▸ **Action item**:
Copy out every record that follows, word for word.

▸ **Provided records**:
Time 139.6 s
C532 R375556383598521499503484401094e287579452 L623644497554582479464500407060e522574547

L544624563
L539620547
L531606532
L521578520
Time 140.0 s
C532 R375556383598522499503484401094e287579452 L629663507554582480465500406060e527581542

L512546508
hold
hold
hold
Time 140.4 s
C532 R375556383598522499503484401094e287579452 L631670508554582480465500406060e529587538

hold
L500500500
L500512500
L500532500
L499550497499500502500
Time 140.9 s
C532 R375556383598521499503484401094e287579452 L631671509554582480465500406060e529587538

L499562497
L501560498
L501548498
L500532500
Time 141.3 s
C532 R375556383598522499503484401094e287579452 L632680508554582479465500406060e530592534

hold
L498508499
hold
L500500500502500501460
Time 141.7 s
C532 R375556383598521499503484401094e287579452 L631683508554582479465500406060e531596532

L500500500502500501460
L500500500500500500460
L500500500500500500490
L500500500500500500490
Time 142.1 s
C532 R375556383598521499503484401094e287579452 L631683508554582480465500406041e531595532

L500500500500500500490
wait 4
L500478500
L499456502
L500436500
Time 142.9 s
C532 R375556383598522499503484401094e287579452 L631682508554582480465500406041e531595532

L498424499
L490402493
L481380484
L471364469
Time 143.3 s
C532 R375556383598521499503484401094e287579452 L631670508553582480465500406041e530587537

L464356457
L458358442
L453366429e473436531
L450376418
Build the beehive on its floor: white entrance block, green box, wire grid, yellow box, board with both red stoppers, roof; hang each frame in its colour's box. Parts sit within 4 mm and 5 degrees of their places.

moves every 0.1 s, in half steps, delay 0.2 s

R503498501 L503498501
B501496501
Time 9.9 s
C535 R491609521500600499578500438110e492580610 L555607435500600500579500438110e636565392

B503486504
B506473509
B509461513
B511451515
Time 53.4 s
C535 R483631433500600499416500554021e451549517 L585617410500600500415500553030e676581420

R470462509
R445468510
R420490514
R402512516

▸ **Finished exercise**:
Time 139.6 s
C532 R375556383598521499503484401094e287579452 L623644497554582479464500407060e522574547

L544624563
L539620547
L531606532
L521578520
Time 140.0 s
C532 R375556383598522499503484401094e287579452 L629663507554582480465500406060e527581542

L512546508
hold
hold
hold
Time 140.4 s
C532 R375556383598522499503484401094e287579452 L631670508554582480465500406060e529587538

hold
L500500500
L500512500
L500532500
L499550497499500502500
Time 140.9 s
C532 R375556383598521499503484401094e287579452 L631671509554582480465500406060e529587538

L499562497
L501560498
L501548498
L500532500
Time 141.3 s
C532 R375556383598522499503484401094e287579452 L632680508554582479465500406060e530592534

hold
L498508499
hold
L500500500502500501460
Time 141.7 s
C532 R375556383598521499503484401094e287579452 L631683508554582479465500406060e531596532

L500500500502500501460
L500500500500500500460
L500500500500500500490
L500500500500500500490
Time 142.1 s
C532 R375556383598521499503484401094e287579452 L631683508554582480465500406041e531595532

L500500500500500500490
wait 4
L500478500
L499456502
L500436500
Time 142.9 s
C532 R375556383598522499503484401094e287579452 L631682508554582480465500406041e531595532

L498424499
L490402493
L481380484
L471364469
Time 143.3 s
C532 R375556383598521499503484401094e287579452 L631670508553582480465500406041e530587537

L464356457
L458358442
L453366429e473436531
L450376418
Build the beehive on its floor: white entrance block, green box, wire grid, yellow box, board with both red stoppers, roof; hang each frame in its colour's box. Parts sit within 4 mm and 5 degrees of their places.

moves every 0.1 s, in half steps, delay 0.2 s

R503498501 L503498501
B501496501
Time 9.9 s
C535 R491609521500600499578500438110e492580610 L555607435500600500579500438110e636565392

B503486504
B506473509
B509461513
B511451515
Time 53.4 s
C535 R483631433500600499416500554021e451549517 L585617410500600500415500553030e676581420

R470462509
R445468510
R420490514
R402512516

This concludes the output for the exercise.